Der BGH urteilte, dass der Ausschluss der Nachmeldefrist ebenfalls unwirksam sei. Der durchschnittliche Versicherungsnehmer verstehe eine D&O-Versicherung so, dass sie auch in schwierigen Phasen – wie einer Insolvenz – Schutz bieten solle. Der Ausschluss der Nachmeldefrist widerspreche diesem Verständnis und stelle eine unangemessene Benachteiligung dar. Eine Nachmeldefrist müsse auch im Fall einer Insolvenz gewährt werden, da die Klausel anderenfalls den Schutzzweck der D&O-Versicherung unterlaufe.
Relevanz des Anspruchserhebungsprinzips
D&O-Versicherungen basieren üblicherweise auf dem „Claims-made-Prinzip“, wonach nur Ansprüche gedeckt sind, die während der Laufzeit des Vertrages oder innerhalb einer Nachmeldefrist geltend gemacht werden. Der BGH stellte klar, dass die Einschränkung dieser Prinzipien durch Klauseln, die insolvenzbedingte Risiken betreffen, nur in engen Grenzen zulässig ist. Insbesondere müsse der Versicherungsnehmer ausreichend Zeit haben, potenzielle Ansprüche anzumelden.
Bedeutung des Urteils für die Praxis
Das Urteil des BGH hat weitreichende Konsequenzen für Versicherer, Versicherungsnehmer und Insolvenzverwalter:
- Für Versicherer: Versicherer müssen ihre Vertragsbedingungen überprüfen und sicherstellen, dass sie nicht gegen § 11 VVG oder § 307 BGB verstoßen. Insbesondere Klauseln, die ein automatisches Vertragsende vorsehen, sollten angepasst werden.
- Für Versicherungsnehmer: Unternehmen, die D&O-Policen abschließen, sollten die Vertragsbedingungen sorgfältig prüfen, insbesondere im Hinblick auf Nachmeldefristen und insolvenzbedingte Klauseln. Das Urteil stärkt ihre Position gegenüber unangemessenen Regelungen.

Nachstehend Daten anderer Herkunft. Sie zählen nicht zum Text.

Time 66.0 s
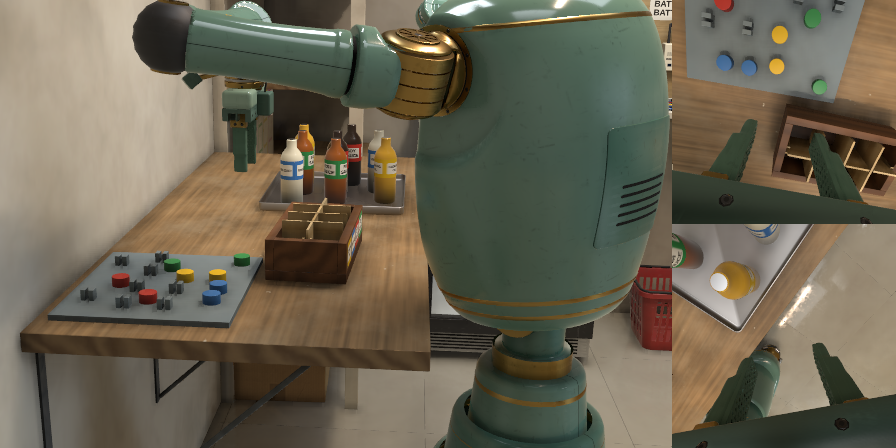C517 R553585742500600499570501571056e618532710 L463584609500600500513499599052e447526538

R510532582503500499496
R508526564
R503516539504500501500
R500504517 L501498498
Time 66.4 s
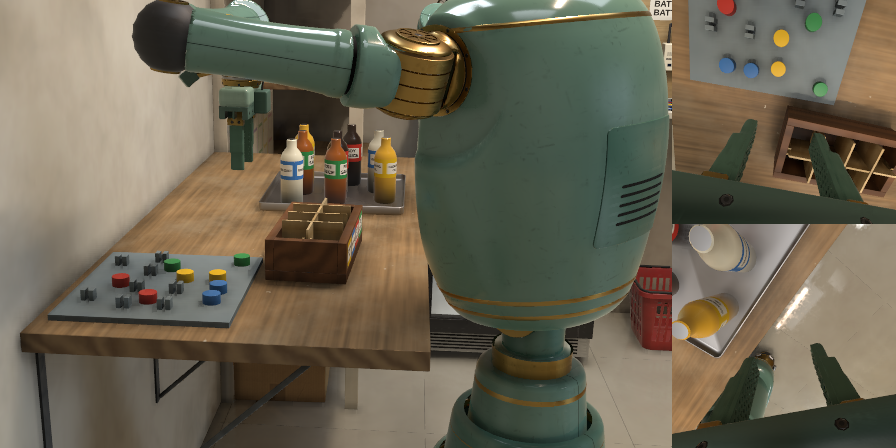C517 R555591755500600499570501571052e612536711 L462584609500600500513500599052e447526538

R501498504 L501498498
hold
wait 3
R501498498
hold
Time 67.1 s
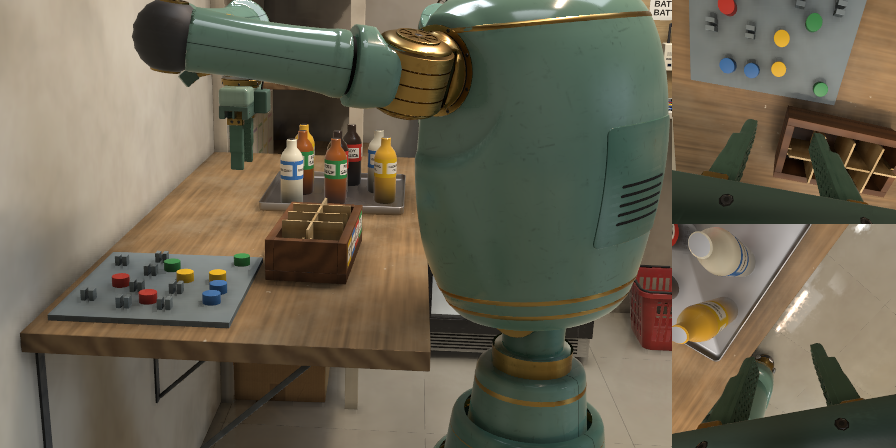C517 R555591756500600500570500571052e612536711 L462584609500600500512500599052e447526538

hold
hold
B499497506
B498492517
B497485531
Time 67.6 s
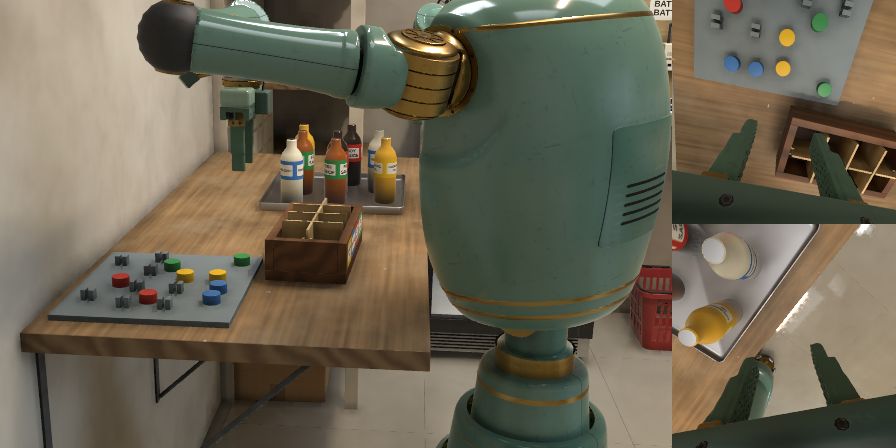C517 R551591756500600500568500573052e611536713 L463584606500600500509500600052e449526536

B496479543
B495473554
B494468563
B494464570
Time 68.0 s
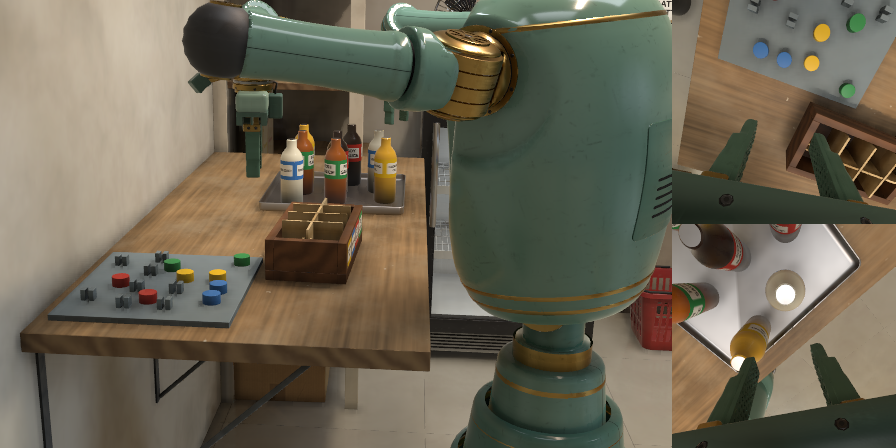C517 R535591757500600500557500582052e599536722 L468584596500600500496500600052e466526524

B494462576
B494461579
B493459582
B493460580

- Für Insolvenzverwalter: Das Urteil bietet Insolvenzverwaltern eine rechtliche Grundlage, um Ansprüche aus D&O-Versicherungen auch nach Eintritt der Insolvenz erfolgreich geltend zu machen.
Fazit
Das Urteil des BGH schafft Klarheit in einem wichtigen Bereich des Wirtschaftsstraf- und Versicherungsrechts. Es unterstreicht, dass D&O-Versicherungen nicht nur ein Instrument zur Risikominimierung für Führungskräfte sind, sondern auch in Krisensituationen verlässlichen Schutz bieten müssen. Mit dieser Entscheidung stärkt der BGH die Rechte von Versicherungsnehmern und setzt gleichzeitig klare Grenzen für Klauseln, die diesen Schutz unangemessen einschränken.